Their attitude towards robot referees
In 2024, Korean professional baseball will begin a new experiment.
The KBO recently distributed guidance on changing rules, including ABS, to each club.
According to this, the strike zone applies from 56.35% to 27.64% of the player's height from top to bottom, and extends 2 centimeters on each side to the size of home plate on the left and right, for a total of 47.18 centimeters.
It is considered a strike only if the top and bottom height standards are met at both the middle and end surfaces of home plate.
A tracking system is used for all regular pitches to track the position of the pitch, read whether it is a strike or a ball, and deliver the results to the referee.
Korea is the first time that the Automatic Pitching System (ABS), the so-called 'robot umpire', has been implemented in the top league.
The United States started the experiment first.
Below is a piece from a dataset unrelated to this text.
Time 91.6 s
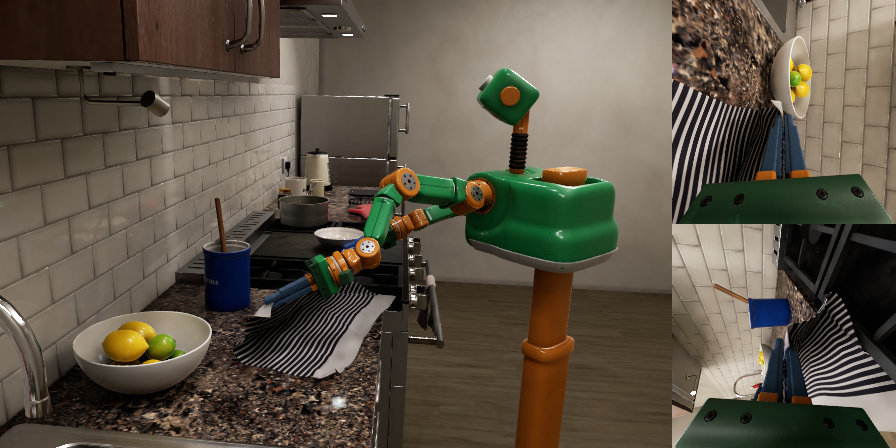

It debuted in the Arizona Fall League and the independent Atlantic League, and later expanded to the minor leagues. In 2023, the scope was expanded to 30 Triple A stadiums.
In the minor leagues, ABS operated in two ways. One left all pitches to be judged, as the KBO currently does, and the other gave both teams three chances and raised objections like a video referee.
The KBO league is the first to be introduced in the top league. If the KBO has followed the Major League's regulations so far, Korea is one step ahead this time.
As such, this is bound to be unfamiliar territory for everyone.